しかし、「2000兆円の家計金融資産を開放」することの功罪は慎重に吟味する必要がある。家計金融資産の開放にまつわる懸念は主に2つあると筆者は考えている。
第一に為替、第二に金利への懸念である。前者は過去の本コラムへの寄稿『円が選ばれなくなる日 動き出した家計部門の外貨運用』でも詳しく議論したことがあるので今回は詳述を避けるが、「現状、95%以上が円建て資産で構成される2000兆円の数%でも外貨建て資産へシフトすれば大変な円安圧力を生む」という懸念である。

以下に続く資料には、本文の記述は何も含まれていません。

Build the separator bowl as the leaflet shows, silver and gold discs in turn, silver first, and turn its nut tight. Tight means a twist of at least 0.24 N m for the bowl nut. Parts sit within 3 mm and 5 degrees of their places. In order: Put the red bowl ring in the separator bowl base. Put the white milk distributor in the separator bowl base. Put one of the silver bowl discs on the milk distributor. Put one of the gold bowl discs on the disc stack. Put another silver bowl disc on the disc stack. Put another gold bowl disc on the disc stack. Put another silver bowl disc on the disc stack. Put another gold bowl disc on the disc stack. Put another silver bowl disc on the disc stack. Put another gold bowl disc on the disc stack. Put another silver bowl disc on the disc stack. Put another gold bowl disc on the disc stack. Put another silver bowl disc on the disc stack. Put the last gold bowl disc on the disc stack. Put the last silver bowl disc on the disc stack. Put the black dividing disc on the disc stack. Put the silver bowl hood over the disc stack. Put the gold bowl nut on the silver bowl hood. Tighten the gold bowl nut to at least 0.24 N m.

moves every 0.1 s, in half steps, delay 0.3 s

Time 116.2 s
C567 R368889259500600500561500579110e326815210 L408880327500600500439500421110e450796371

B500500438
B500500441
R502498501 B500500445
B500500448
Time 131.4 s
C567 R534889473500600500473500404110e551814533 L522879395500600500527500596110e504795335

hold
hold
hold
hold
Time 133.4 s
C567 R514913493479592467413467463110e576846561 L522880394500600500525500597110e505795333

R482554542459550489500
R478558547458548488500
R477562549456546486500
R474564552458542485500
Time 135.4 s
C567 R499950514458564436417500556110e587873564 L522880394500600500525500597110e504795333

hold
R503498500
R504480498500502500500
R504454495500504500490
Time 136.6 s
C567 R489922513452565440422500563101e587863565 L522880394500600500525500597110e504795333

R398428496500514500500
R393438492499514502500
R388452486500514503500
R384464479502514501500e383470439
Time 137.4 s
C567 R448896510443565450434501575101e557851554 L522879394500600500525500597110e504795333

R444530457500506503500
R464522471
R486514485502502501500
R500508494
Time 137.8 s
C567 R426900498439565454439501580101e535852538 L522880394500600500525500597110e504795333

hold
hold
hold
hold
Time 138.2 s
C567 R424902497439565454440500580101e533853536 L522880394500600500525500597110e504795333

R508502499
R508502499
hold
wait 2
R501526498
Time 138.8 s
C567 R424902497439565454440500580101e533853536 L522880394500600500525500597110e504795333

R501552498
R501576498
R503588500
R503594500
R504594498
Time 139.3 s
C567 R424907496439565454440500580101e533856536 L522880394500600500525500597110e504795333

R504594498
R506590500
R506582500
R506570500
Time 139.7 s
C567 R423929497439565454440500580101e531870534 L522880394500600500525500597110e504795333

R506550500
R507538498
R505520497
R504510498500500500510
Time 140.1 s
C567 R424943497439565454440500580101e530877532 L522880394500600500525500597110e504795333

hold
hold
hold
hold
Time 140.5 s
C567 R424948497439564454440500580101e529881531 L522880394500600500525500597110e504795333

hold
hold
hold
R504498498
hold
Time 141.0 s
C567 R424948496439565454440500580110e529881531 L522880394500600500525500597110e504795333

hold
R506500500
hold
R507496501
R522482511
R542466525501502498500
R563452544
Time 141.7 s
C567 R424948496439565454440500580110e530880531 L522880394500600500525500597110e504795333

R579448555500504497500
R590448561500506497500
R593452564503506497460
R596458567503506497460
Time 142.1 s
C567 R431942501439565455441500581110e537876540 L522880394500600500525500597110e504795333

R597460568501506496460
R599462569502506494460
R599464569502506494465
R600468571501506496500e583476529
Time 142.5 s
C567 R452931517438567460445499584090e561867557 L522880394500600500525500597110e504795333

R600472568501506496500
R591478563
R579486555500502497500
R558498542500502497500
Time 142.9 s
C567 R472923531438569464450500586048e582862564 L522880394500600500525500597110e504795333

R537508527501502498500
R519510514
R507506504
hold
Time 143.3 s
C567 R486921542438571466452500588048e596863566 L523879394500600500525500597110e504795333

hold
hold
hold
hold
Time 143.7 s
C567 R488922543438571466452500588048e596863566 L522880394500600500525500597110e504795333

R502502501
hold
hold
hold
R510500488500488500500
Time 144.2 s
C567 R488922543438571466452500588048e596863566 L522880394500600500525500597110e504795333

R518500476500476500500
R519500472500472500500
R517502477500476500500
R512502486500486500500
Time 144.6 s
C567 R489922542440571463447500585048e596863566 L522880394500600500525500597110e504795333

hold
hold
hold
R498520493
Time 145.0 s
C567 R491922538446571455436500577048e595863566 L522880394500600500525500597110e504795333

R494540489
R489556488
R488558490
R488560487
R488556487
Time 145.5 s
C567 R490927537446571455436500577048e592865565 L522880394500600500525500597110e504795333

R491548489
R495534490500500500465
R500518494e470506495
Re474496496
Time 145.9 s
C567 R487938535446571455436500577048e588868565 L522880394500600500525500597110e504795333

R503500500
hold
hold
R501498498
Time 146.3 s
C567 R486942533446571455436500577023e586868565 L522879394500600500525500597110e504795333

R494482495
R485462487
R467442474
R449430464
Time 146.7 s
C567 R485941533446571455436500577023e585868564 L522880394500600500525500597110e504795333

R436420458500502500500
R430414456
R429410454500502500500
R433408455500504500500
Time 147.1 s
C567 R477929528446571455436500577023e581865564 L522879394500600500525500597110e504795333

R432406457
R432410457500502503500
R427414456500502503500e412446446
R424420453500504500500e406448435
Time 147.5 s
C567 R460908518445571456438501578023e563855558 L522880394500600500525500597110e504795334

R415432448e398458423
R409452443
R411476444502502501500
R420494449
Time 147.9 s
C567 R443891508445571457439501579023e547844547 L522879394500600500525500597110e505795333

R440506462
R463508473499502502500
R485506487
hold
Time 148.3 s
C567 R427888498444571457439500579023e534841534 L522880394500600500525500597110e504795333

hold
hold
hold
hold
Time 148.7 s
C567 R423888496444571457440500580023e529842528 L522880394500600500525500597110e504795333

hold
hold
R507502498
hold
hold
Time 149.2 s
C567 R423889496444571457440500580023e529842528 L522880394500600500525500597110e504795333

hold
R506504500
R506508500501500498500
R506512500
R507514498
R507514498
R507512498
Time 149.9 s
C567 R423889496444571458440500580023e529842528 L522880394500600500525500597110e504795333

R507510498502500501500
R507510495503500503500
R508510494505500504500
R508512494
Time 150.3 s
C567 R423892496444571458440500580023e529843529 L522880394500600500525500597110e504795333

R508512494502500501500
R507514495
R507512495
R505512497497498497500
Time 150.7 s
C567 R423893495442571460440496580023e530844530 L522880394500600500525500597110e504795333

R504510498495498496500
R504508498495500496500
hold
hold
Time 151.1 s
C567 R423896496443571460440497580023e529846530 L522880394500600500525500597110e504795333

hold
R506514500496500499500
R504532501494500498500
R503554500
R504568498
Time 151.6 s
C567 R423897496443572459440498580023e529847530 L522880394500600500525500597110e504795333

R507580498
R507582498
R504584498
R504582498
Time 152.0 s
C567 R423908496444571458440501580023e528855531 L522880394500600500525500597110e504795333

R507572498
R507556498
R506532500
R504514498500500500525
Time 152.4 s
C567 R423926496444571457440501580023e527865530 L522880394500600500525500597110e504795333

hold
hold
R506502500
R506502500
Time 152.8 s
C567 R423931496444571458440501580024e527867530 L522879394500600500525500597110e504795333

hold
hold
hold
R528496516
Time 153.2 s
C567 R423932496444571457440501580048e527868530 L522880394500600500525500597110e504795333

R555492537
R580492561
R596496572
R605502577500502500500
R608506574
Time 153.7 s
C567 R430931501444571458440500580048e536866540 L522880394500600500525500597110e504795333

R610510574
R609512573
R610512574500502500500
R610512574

例えば22年末時点で日本の家計は約1110兆円の現預金(円建て)を保有している。この10%が「強い外貨」に移ろうとするだけでも110兆円規模の円売りが起きる。これは22年の経常黒字の約10倍に相当する規模だ。
22年に直面した円安は社会問題化するほどの震度だったものの、家計金融資産が外貨建て資産に向けて開放されたわけではなかった。仮に、家計部門がリスク許容度を高め、国内から海外へ本格的に目を向けた場合、どれほどの円安相場が実現し、また、それが輸入物価上昇を通じてどれほど日本経済の足枷になってくるのかという問題意識は抱いて当然である。
「安い日本」を象徴する出来事は枚挙に暇がなく、そのような社会情勢から自国通貨の脆弱性を懸念し、外貨建て資産に関心を持つ層は今後増える可能性が高い。その上で政策的にも「貯蓄から投資へ」を声高に叫べば、余計にその雰囲気は強まる恐れがある。日本人は合理性よりも「皆がやっているからやる」という空気で一気呵成に動く傾向があるため、要注意である。